Questionnaire-based feasibility scoring will persist because it is low-cost and familiar. But for sponsors running trials where enrollment timeline accuracy is operationally critical — late-phase pivotal trials where a 6-month enrollment delay costs tens of millions in development timeline — the value of EHR-based population analysis at the feasibility stage is substantial. Sites that can offer that analysis, and sponsors that can request it systematically, are operating with a fundamentally different view of enrollment capacity than the industry average.

Where data-driven feasibility has limits

The case for EHR-based population analysis in feasibility is strong, but it does not eliminate all sources of feasibility scoring error. It is worth being precise about what the analysis does and does not capture, so that sites and sponsors do not substitute one form of overconfidence for another.
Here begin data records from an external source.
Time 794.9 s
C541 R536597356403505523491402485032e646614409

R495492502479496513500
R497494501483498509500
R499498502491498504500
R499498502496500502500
EHR population analysis accurately measures the size of the qualifying patient pool as documented in the accessible record. It does not measure patient willingness to participate. A site with 120 protocol-qualifying patients and a population with strong cultural or practical barriers to trial participation — long travel distances, language barriers, demanding protocol visit schedules — may produce lower enrollment yields than a site with 80 qualifying patients and a population with high research participation rates. The conversion from qualifying candidate to consented subject is influenced by factors that do not appear in FHIR data.
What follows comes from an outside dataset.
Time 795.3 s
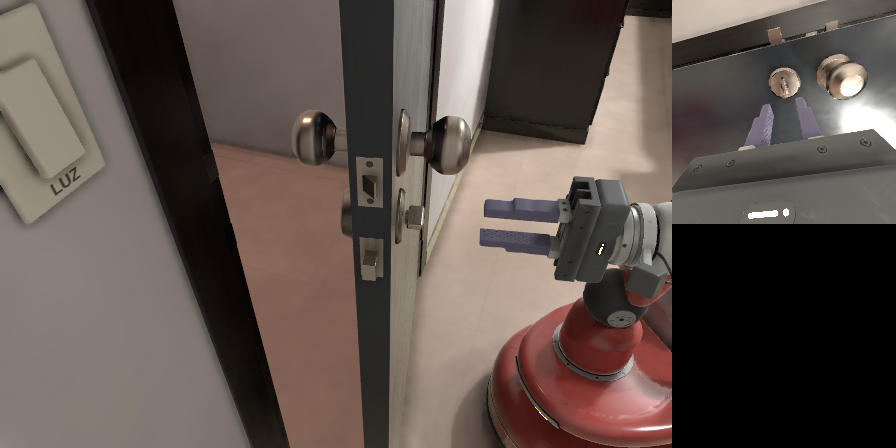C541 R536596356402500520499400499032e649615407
Similarly, EHR population analysis does not capture patients who are currently enrolled in competing trials and therefore unavailable. A site in an academic medical center with high research participation rates may have a smaller effective qualifying pool than the EHR analysis suggests, because a meaningful fraction of protocol-qualifying patients are already enrolled elsewhere and in washout periods or exclusion windows from prior study participation. Competing trial enrollment is rarely documented as a structured field in the EHR; it is tracked in the CTMS but typically not surfaced through FHIR queries.

The coordinator's clinical knowledge of the patient panel — who is likely to be interested in research participation, who has a history of participating in prior trials, which patients have logistical constraints that would make them unlikely completers — remains a necessary complement to the structured data analysis. The goal of data-driven feasibility is not to replace that clinical knowledge with a query result. It is to give the coordinator's clinical judgment a more accurate empirical foundation to work from: a realistic patient count and data completeness map rather than an optimistic guess.

A feasibility process that combines EHR-based population analysis with the site team's qualitative assessment of that population's engagement profile is more predictive than either input alone. The structured query tells you how many patients are there. The coordinator's knowledge tells you how many of those patients are realistically reachable and retainable. Together, they produce an enrollment projection that sponsors can actually plan against.